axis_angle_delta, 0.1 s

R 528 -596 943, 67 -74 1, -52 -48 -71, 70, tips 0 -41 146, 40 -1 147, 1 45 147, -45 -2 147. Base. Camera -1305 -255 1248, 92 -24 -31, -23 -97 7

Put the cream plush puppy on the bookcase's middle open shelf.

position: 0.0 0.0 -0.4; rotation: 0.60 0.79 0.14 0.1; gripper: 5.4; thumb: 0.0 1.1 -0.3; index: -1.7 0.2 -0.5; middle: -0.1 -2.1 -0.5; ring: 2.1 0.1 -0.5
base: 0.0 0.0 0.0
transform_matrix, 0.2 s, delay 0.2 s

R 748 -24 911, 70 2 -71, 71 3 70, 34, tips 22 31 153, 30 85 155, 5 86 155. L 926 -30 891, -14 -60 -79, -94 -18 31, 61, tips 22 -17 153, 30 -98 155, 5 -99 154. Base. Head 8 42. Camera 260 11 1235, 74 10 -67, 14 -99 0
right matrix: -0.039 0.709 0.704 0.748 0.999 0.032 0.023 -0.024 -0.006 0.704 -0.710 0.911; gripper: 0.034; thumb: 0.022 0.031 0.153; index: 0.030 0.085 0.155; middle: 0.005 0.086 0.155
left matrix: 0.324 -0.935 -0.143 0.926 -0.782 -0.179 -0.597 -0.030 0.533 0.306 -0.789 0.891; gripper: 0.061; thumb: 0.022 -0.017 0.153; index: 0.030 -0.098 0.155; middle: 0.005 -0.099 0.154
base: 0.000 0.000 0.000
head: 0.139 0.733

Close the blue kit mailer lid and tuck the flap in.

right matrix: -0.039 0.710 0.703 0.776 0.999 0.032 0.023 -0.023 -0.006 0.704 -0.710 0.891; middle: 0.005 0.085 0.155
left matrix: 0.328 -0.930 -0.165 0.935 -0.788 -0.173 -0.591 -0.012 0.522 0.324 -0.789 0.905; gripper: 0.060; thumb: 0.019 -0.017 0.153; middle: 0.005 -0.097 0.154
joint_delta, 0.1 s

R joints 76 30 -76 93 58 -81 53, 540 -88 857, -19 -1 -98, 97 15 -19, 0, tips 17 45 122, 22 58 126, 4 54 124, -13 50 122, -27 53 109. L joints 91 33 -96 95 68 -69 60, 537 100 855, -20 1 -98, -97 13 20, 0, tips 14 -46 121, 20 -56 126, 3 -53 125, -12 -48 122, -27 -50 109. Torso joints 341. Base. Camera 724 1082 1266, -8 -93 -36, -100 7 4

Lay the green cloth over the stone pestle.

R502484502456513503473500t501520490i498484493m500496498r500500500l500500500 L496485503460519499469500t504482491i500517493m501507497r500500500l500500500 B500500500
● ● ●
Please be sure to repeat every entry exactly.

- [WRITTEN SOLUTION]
axis_angle_delta, 0.1 s

R 528 -596 943, 67 -74 1, -52 -48 -71, 70, tips 0 -41 146, 40 -1 147, 1 45 147, -45 -2 147. Base. Camera -1305 -255 1248, 92 -24 -31, -23 -97 7

Put the cream plush puppy on the bookcase's middle open shelf.

position: 0.0 0.0 -0.4; rotation: 0.60 0.79 0.14 0.1; gripper: 5.4; thumb: 0.0 1.1 -0.3; index: -1.7 0.2 -0.5; middle: -0.1 -2.1 -0.5; ring: 2.1 0.1 -0.5
base: 0.0 0.0 0.0
transform_matrix, 0.2 s, delay 0.2 s

R 748 -24 911, 70 2 -71, 71 3 70, 34, tips 22 31 153, 30 85 155, 5 86 155. L 926 -30 891, -14 -60 -79, -94 -18 31, 61, tips 22 -17 153, 30 -98 155, 5 -99 154. Base. Head 8 42. Camera 260 11 1235, 74 10 -67, 14 -99 0
right matrix: -0.039 0.709 0.704 0.748 0.999 0.032 0.023 -0.024 -0.006 0.704 -0.710 0.911; gripper: 0.034; thumb: 0.022 0.031 0.153; index: 0.030 0.085 0.155; middle: 0.005 0.086 0.155
left matrix: 0.324 -0.935 -0.143 0.926 -0.782 -0.179 -0.597 -0.030 0.533 0.306 -0.789 0.891; gripper: 0.061; thumb: 0.022 -0.017 0.153; index: 0.030 -0.098 0.155; middle: 0.005 -0.099 0.154
base: 0.000 0.000 0.000
head: 0.139 0.733

Close the blue kit mailer lid and tuck the flap in.

right matrix: -0.039 0.710 0.703 0.776 0.999 0.032 0.023 -0.023 -0.006 0.704 -0.710 0.891; middle: 0.005 0.085 0.155
left matrix: 0.328 -0.930 -0.165 0.935 -0.788 -0.173 -0.591 -0.012 0.522 0.324 -0.789 0.905; gripper: 0.060; thumb: 0.019 -0.017 0.153; middle: 0.005 -0.097 0.154
joint_delta, 0.1 s

R joints 76 30 -76 93 58 -81 53, 540 -88 857, -19 -1 -98, 97 15 -19, 0, tips 17 45 122, 22 58 126, 4 54 124, -13 50 122, -27 53 109. L joints 91 33 -96 95 68 -69 60, 537 100 855, -20 1 -98, -97 13 20, 0, tips 14 -46 121, 20 -56 126, 3 -53 125, -12 -48 122, -27 -50 109. Torso joints 341. Base. Camera 724 1082 1266, -8 -93 -36, -100 7 4

Lay the green cloth over the stone pestle.

R502484502456513503473500t501520490i498484493m500496498r500500500l500500500 L496485503460519499469500t504482491i500517493m501507497r500500500l500500500 B500500500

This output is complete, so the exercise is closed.